The Semantic Progress Function provides a simple yet powerful framework for analyzing and controlling semantic evolution in video sequences. By making semantic pacing explicit and measurable, it enables the diagnosis of uneven transitions and the application of principled corrections like semantic linearization.

Limitations: The SPF can be influenced by strong non-semantic variations (e.g., rapid camera motion, lighting changes). Iterative refinement may push temporal embeddings out-of-distribution if over-applied.
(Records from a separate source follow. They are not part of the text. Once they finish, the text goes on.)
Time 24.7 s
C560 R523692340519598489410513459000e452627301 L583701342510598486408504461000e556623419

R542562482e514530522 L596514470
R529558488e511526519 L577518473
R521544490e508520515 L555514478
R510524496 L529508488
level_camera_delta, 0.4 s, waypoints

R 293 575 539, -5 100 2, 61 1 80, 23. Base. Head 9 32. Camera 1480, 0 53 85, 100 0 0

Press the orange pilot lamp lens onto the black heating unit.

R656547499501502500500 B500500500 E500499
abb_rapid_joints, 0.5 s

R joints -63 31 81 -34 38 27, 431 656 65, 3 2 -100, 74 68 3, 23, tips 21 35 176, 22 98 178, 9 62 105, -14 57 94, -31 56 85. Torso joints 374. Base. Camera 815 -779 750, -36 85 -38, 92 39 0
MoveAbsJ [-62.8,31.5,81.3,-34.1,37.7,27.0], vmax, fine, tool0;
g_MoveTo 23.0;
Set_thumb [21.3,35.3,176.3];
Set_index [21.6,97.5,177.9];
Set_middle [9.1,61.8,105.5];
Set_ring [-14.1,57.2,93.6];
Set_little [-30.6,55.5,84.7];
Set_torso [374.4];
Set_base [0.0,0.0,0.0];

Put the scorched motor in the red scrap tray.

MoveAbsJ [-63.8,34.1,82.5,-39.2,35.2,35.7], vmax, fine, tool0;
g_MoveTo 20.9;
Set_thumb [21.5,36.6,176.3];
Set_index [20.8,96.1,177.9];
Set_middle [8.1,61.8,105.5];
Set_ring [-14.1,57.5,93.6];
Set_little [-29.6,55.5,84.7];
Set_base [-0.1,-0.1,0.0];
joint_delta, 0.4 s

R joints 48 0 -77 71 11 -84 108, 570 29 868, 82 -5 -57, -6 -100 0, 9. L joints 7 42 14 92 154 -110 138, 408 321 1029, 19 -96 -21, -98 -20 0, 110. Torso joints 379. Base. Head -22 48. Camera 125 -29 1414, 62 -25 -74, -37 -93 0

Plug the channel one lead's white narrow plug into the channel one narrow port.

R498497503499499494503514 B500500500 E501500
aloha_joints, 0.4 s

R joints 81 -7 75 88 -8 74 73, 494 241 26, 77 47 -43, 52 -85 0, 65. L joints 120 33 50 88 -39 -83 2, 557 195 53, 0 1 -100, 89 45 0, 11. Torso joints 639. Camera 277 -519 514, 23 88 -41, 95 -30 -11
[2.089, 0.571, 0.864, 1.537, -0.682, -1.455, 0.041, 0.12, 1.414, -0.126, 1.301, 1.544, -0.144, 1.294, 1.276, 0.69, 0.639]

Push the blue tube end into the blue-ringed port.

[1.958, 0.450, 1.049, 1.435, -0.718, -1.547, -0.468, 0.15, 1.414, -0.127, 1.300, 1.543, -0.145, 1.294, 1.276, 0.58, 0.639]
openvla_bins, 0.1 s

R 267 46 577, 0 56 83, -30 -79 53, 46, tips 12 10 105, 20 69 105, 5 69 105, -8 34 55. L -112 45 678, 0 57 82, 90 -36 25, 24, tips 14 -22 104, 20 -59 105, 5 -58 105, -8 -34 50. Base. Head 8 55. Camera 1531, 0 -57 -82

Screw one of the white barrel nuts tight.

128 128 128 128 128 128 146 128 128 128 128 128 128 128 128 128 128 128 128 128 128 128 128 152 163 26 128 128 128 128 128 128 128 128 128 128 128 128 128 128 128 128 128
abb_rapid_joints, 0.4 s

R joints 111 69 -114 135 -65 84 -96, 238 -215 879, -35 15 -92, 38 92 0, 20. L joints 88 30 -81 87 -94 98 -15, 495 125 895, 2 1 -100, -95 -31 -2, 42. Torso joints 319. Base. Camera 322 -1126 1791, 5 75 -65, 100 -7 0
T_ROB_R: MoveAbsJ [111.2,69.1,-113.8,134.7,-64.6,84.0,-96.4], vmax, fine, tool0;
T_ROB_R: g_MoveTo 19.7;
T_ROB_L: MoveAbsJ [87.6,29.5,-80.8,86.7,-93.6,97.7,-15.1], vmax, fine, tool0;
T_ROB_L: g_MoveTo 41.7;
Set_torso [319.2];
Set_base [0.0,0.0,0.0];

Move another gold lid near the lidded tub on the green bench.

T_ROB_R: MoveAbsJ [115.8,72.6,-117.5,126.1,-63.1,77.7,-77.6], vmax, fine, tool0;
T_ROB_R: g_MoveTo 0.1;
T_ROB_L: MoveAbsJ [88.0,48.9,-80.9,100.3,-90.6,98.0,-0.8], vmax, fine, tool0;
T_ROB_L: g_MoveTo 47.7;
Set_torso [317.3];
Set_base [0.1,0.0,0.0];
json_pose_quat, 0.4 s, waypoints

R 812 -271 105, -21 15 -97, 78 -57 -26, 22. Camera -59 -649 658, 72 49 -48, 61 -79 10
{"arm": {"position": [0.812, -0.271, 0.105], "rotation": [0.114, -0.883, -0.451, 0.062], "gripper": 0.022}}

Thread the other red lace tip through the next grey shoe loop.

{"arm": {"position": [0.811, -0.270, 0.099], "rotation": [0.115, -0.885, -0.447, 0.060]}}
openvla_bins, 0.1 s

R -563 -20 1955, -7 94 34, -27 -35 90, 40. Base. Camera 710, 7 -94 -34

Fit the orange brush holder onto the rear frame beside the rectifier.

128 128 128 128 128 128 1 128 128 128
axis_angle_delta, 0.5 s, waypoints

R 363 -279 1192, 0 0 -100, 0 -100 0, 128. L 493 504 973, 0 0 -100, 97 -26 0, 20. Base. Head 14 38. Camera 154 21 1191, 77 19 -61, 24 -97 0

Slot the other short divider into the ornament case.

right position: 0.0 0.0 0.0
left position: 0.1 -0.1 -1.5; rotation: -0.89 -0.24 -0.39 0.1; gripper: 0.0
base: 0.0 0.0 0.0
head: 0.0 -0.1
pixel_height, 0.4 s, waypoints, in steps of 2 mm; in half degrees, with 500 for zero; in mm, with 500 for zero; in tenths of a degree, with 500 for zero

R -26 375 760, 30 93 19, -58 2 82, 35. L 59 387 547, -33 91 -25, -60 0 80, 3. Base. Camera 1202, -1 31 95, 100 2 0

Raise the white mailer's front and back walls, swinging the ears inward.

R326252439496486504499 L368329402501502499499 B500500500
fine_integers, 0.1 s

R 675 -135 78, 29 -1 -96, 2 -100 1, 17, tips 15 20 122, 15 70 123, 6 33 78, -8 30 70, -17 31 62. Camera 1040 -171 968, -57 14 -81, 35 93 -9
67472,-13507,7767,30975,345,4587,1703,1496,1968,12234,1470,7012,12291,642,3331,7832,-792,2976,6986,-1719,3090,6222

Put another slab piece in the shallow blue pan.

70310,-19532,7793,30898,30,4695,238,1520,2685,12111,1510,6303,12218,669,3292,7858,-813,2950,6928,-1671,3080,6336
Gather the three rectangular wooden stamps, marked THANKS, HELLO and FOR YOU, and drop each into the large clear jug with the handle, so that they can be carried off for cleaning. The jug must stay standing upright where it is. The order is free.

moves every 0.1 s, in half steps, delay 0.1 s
Disentangling motion, appearance, and semantics remains a challenge.

Future Work: Directions include developing motion-aware embeddings for robustness, extending the framework to multi-dimensional semantic factor analysis, and leveraging linearized sequences as training data for edit-strength controlled models. The SPF also has potential applications in video benchmarking, summarization, and thumbnailing.